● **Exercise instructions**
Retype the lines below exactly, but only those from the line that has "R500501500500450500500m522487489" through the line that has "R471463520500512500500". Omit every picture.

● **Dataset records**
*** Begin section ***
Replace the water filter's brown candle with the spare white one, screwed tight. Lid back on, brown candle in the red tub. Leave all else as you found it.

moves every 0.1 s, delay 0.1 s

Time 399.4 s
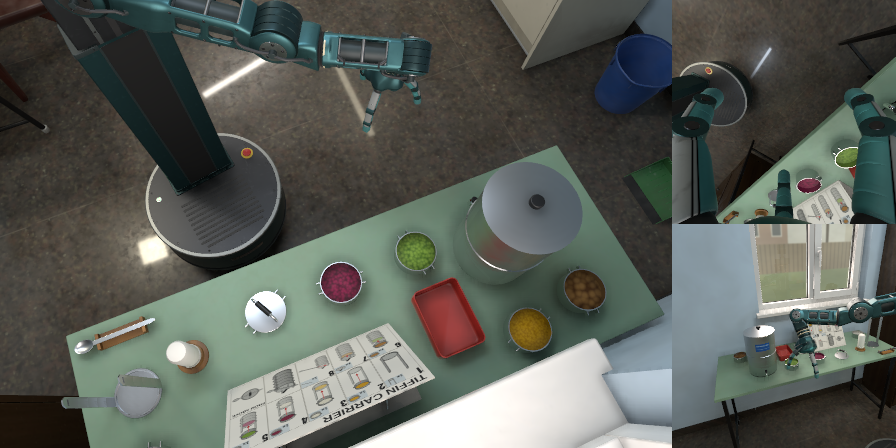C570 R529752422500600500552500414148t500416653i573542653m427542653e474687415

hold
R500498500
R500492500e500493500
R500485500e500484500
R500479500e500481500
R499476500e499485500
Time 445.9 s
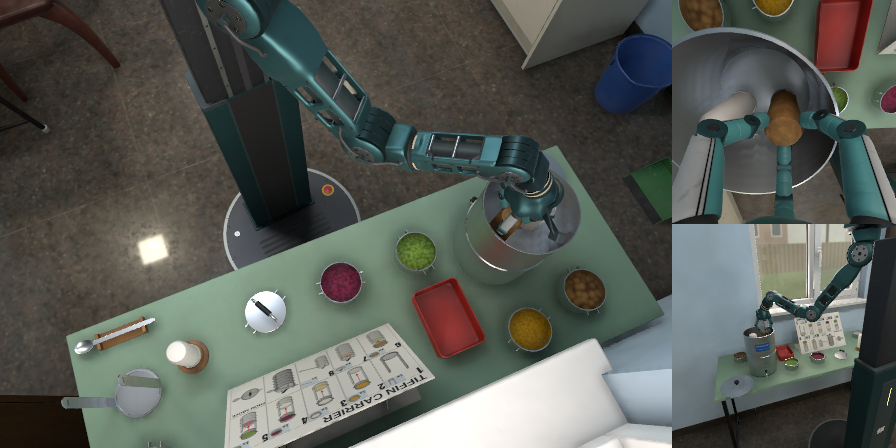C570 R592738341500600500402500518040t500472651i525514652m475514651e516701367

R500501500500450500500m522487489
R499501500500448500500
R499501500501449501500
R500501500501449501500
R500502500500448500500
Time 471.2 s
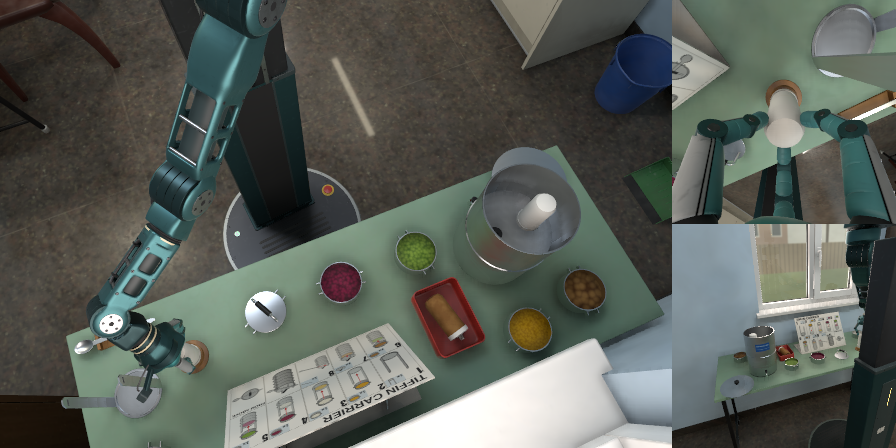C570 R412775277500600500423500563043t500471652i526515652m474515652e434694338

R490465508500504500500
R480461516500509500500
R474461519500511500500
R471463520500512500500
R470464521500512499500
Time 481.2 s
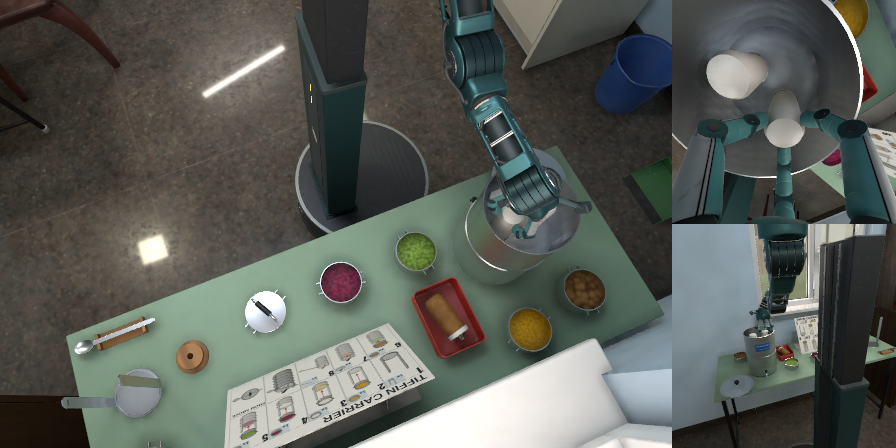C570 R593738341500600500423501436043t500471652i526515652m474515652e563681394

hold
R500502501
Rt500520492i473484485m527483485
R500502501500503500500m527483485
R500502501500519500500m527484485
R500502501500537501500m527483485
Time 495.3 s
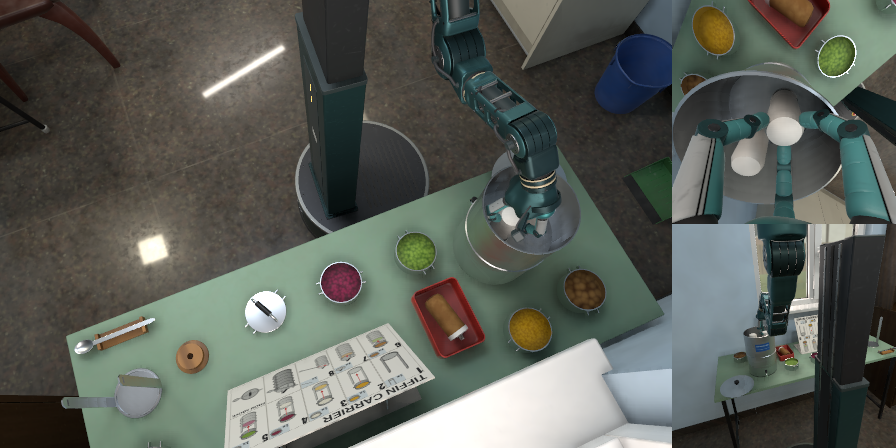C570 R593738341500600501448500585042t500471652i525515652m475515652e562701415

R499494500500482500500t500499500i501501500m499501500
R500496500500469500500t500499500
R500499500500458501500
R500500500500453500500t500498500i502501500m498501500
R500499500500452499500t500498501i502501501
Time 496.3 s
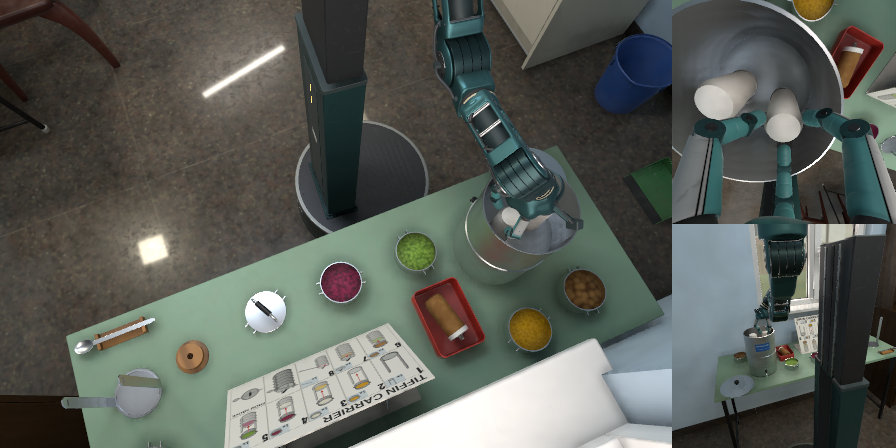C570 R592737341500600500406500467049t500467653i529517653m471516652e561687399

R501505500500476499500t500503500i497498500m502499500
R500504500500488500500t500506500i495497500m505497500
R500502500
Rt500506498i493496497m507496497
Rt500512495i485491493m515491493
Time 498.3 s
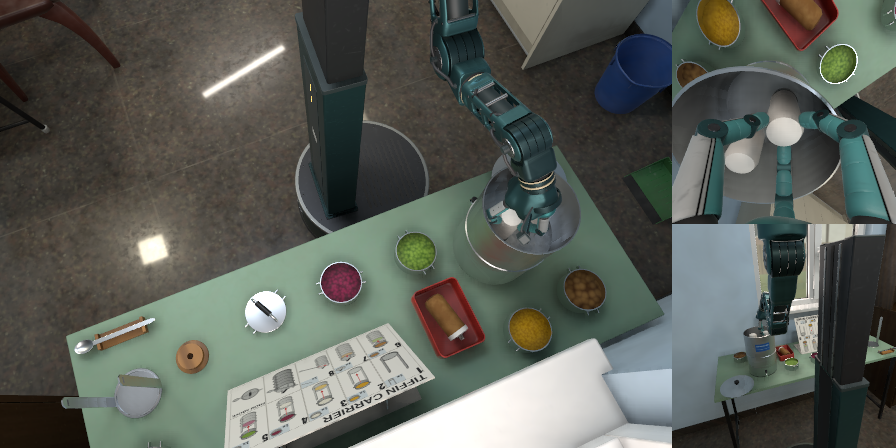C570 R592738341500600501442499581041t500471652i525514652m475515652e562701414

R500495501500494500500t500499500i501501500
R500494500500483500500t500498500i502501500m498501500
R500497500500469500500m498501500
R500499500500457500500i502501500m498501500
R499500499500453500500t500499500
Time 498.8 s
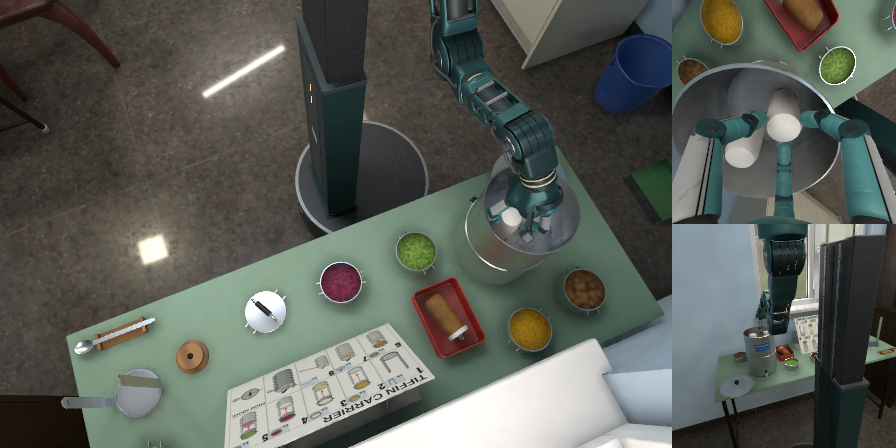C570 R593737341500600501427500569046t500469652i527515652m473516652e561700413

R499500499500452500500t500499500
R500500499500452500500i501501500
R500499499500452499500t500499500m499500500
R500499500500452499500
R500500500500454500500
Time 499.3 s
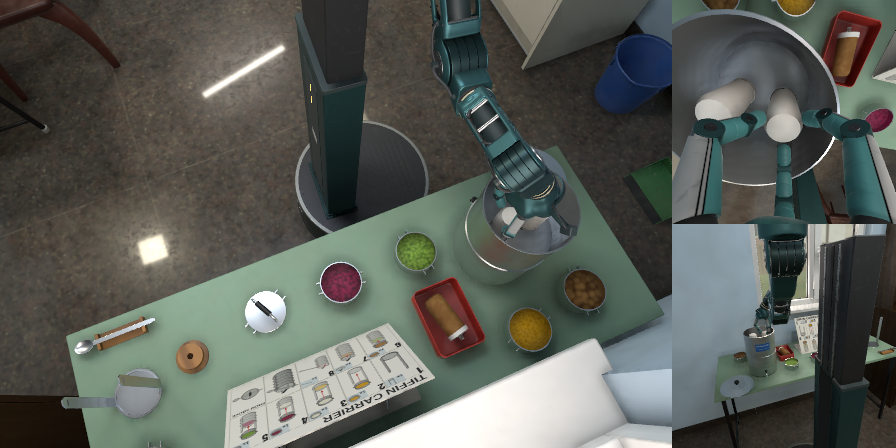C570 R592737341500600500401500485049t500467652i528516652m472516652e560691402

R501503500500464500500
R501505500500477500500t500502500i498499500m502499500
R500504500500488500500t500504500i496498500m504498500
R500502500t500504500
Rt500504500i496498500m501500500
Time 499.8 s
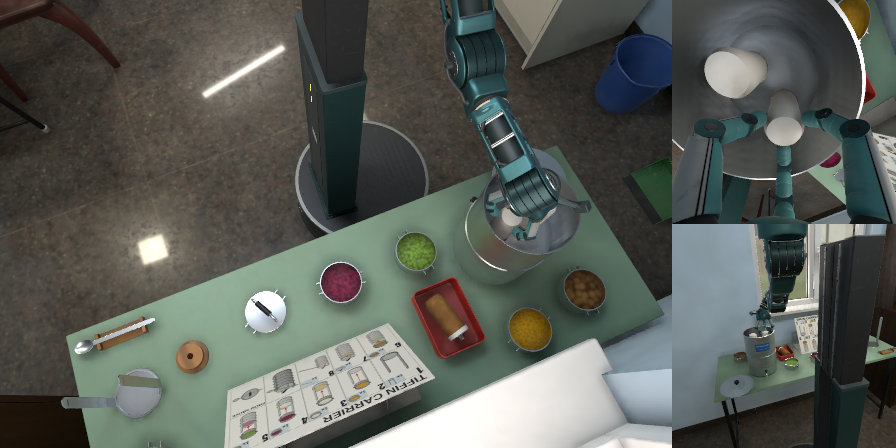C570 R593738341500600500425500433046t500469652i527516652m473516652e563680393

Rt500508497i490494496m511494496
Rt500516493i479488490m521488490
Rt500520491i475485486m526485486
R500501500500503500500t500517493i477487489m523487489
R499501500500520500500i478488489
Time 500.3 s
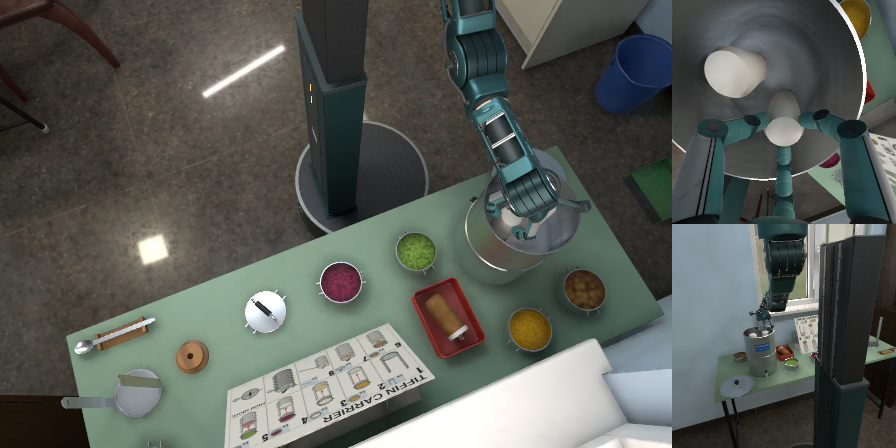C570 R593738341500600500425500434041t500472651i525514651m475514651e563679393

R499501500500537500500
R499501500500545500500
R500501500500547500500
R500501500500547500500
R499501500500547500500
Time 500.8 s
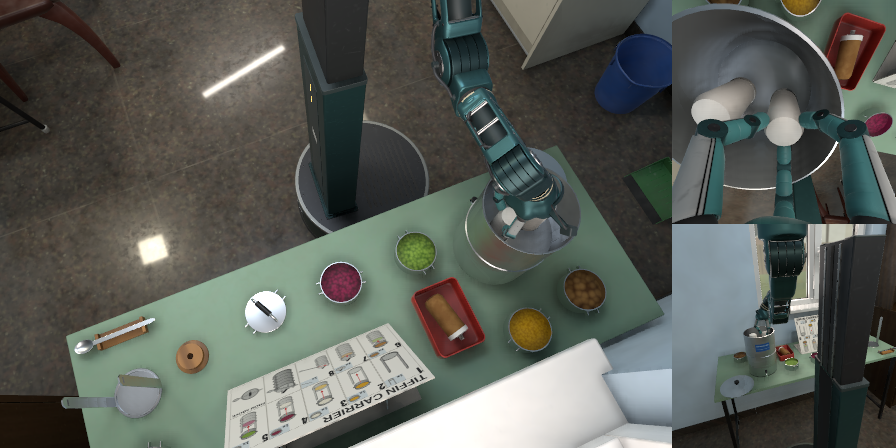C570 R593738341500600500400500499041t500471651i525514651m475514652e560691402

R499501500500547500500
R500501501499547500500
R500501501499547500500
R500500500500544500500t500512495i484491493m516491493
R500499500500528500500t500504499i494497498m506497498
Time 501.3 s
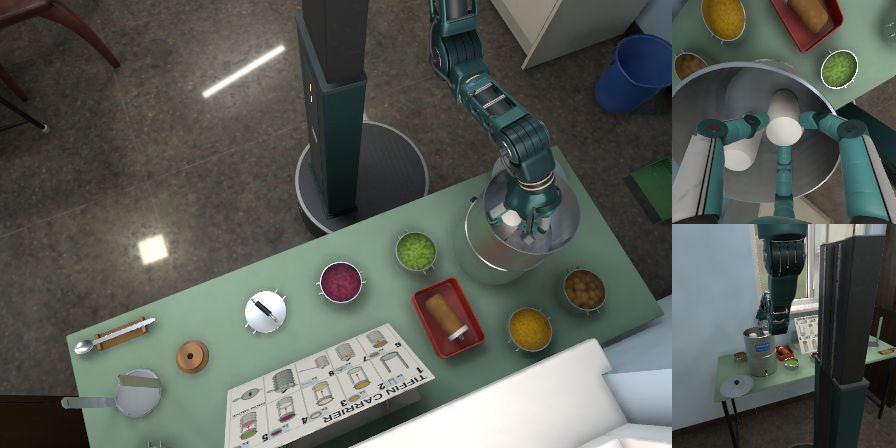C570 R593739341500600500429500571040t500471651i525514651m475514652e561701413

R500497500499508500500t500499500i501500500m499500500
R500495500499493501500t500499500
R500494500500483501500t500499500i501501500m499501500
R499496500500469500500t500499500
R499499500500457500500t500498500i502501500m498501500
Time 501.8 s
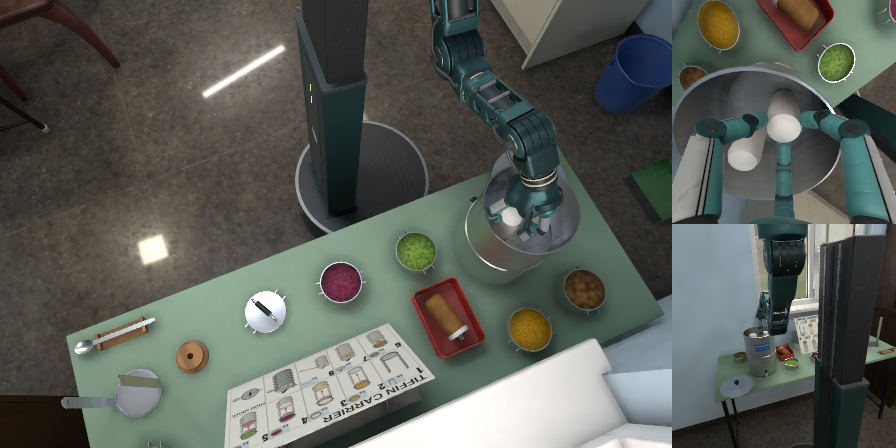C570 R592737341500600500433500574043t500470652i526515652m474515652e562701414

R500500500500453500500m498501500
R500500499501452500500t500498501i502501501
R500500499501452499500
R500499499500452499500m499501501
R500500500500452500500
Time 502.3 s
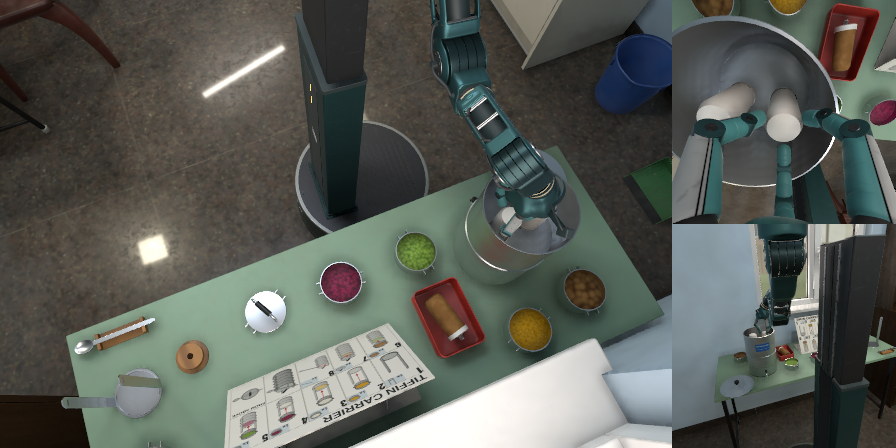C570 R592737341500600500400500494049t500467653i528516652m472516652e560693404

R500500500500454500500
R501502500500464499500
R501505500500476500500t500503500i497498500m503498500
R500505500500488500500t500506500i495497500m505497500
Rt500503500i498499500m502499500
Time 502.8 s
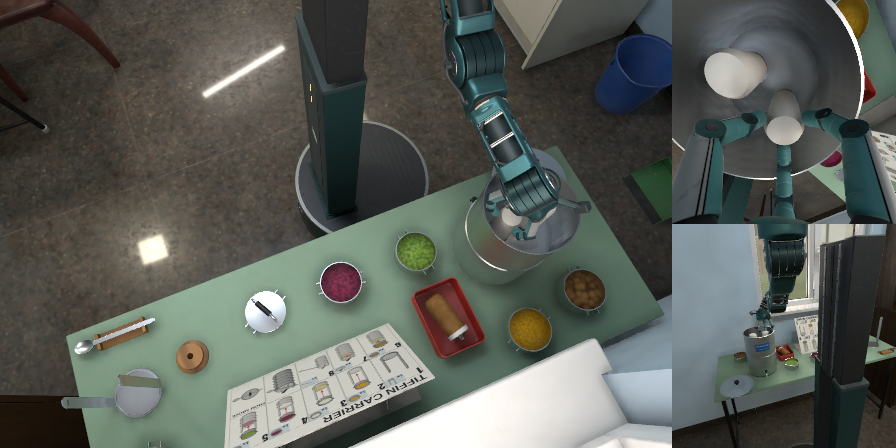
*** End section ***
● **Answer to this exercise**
R500501500500450500500m522487489
R499501500500448500500
R499501500501449501500
R500501500501449501500
R500502500500448500500
Time 471.2 s
C570 R412775277500600500423500563043t500471652i526515652m474515652e434694338

R490465508500504500500
R480461516500509500500
R474461519500511500500
R471463520500512500500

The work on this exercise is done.